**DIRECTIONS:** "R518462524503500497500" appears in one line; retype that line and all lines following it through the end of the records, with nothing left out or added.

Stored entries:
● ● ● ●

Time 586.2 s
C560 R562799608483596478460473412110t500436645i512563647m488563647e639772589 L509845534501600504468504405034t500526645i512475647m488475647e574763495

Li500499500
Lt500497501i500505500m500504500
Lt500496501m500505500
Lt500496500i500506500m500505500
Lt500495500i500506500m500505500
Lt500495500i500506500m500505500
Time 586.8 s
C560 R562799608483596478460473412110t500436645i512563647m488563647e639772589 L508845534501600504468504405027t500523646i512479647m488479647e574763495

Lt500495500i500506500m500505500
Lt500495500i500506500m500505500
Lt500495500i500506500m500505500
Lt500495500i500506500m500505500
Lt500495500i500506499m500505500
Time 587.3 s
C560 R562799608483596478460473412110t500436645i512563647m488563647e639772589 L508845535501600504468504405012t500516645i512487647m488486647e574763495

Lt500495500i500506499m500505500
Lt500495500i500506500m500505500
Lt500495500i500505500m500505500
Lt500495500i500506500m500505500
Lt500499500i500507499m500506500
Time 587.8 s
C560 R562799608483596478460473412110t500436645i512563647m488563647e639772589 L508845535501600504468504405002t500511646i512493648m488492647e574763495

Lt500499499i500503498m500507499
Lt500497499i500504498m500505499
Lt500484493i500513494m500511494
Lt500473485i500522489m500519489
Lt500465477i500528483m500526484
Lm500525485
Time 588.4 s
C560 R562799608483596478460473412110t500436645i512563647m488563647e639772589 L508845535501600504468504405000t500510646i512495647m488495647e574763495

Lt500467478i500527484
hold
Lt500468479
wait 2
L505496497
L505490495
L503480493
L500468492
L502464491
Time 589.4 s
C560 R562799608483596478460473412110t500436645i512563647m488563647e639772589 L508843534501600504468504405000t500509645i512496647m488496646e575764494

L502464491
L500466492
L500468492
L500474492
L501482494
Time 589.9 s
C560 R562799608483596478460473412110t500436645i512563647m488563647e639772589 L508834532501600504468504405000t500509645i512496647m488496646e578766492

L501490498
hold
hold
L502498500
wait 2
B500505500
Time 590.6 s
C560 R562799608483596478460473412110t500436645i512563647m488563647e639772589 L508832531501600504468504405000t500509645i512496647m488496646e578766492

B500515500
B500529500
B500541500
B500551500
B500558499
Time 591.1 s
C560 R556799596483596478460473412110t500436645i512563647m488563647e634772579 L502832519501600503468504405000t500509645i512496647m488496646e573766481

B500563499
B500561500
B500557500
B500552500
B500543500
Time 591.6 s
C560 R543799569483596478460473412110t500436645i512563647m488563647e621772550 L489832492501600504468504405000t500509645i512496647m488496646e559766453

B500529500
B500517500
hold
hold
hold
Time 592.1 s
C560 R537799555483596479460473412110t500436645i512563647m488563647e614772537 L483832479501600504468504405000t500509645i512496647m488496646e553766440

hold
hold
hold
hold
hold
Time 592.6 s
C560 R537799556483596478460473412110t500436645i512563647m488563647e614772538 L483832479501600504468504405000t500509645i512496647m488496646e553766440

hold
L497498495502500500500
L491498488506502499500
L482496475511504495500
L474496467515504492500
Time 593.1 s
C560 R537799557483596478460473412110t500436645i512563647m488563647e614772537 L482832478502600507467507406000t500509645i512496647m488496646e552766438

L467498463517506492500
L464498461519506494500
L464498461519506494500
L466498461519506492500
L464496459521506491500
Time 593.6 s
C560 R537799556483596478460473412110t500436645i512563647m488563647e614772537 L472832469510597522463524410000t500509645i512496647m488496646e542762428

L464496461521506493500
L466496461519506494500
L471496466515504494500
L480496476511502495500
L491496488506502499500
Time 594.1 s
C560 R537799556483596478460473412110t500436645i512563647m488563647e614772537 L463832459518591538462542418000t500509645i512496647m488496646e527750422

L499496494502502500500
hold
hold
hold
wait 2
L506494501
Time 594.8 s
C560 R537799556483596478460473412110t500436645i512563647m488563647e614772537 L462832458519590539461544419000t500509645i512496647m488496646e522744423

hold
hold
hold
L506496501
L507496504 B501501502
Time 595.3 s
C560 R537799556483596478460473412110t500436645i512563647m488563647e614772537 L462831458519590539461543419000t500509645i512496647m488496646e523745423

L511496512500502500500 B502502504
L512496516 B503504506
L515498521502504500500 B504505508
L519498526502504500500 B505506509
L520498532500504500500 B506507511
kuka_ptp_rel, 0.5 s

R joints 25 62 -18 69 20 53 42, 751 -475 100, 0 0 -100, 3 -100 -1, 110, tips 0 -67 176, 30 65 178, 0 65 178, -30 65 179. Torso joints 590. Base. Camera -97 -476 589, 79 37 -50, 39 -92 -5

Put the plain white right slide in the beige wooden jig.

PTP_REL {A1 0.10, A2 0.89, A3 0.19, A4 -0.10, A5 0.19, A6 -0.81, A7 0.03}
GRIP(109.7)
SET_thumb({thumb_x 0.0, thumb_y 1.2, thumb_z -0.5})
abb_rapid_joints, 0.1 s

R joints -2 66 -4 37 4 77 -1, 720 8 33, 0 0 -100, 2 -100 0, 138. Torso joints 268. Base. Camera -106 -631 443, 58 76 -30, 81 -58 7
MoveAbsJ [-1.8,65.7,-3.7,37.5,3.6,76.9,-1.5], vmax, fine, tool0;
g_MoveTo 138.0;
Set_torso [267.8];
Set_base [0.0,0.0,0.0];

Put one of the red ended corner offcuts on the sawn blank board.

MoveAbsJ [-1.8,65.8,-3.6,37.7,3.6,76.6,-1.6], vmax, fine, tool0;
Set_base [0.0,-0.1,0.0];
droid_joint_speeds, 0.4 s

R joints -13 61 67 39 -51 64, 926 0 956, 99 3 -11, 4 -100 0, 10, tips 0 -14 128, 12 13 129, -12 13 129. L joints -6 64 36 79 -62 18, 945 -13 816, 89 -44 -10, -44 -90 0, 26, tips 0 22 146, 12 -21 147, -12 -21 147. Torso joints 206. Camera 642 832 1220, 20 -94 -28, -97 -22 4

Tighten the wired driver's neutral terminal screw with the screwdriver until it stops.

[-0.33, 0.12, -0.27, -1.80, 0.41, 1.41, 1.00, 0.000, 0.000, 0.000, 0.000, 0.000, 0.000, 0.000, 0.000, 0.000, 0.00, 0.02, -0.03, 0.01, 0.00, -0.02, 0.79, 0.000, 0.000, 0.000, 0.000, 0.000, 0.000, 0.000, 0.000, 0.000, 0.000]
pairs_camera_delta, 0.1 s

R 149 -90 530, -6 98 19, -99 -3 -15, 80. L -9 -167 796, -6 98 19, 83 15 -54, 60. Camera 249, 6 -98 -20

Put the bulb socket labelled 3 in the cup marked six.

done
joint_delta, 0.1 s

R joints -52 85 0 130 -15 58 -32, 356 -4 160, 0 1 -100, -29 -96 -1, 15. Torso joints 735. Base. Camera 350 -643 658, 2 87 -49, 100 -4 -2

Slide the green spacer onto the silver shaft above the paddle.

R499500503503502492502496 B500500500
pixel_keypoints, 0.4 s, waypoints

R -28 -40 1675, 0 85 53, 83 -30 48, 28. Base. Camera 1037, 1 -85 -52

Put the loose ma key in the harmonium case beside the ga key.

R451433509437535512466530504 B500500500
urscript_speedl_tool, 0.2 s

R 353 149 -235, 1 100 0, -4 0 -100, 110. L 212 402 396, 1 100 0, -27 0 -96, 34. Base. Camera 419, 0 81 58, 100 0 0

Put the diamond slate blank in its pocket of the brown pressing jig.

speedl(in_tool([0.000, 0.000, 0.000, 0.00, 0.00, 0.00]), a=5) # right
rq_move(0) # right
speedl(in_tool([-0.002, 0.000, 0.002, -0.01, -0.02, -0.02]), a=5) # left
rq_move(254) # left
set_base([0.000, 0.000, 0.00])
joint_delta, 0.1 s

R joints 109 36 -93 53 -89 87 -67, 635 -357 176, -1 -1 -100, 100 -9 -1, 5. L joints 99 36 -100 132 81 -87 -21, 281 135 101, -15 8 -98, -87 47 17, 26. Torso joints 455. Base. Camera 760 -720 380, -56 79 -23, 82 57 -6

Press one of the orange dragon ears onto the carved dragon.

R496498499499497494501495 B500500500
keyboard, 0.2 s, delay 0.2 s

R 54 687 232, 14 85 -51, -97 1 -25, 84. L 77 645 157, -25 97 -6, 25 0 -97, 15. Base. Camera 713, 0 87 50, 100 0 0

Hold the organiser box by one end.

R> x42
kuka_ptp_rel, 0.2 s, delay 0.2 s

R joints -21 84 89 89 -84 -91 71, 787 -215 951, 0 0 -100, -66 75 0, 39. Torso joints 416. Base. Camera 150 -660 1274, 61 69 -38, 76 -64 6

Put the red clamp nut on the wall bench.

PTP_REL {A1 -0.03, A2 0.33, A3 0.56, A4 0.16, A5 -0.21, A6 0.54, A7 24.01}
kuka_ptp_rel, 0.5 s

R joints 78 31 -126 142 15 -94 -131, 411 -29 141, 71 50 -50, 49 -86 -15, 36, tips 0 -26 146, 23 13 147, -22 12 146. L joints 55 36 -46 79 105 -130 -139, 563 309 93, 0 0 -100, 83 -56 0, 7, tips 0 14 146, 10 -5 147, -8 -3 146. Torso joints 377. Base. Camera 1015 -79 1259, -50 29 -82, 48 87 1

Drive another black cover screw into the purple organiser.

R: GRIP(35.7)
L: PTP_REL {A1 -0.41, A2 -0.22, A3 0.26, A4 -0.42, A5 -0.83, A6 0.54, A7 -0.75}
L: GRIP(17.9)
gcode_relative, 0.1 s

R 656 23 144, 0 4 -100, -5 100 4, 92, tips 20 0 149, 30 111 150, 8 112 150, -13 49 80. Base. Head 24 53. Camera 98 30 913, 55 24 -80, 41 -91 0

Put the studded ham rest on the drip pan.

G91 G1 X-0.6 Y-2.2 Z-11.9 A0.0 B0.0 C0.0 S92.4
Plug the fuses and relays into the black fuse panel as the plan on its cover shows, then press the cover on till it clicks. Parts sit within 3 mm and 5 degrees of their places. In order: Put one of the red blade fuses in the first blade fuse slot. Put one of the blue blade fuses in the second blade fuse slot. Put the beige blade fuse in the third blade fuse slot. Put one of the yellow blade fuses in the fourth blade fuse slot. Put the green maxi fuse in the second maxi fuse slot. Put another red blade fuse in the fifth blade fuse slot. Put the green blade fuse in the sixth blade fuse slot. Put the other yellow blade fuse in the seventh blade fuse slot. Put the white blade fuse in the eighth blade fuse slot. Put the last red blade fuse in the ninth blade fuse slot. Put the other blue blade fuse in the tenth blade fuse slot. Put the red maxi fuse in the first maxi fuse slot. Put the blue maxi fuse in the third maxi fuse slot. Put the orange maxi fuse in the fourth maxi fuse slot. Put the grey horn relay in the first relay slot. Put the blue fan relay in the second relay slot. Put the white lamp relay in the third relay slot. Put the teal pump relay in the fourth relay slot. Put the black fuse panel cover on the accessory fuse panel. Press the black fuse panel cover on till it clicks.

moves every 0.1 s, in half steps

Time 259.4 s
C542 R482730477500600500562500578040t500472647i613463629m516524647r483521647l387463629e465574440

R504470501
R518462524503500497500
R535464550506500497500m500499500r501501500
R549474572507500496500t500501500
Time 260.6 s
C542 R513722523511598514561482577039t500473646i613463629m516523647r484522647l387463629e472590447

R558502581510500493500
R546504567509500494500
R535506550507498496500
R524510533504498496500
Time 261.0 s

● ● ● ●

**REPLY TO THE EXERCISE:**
R518462524503500497500
R535464550506500497500m500499500r501501500
R549474572507500496500t500501500
Time 260.6 s
C542 R513722523511598514561482577039t500473646i613463629m516523647r484522647l387463629e472590447

R558502581510500493500
R546504567509500494500
R535506550507498496500
R524510533504498496500
Time 261.0 s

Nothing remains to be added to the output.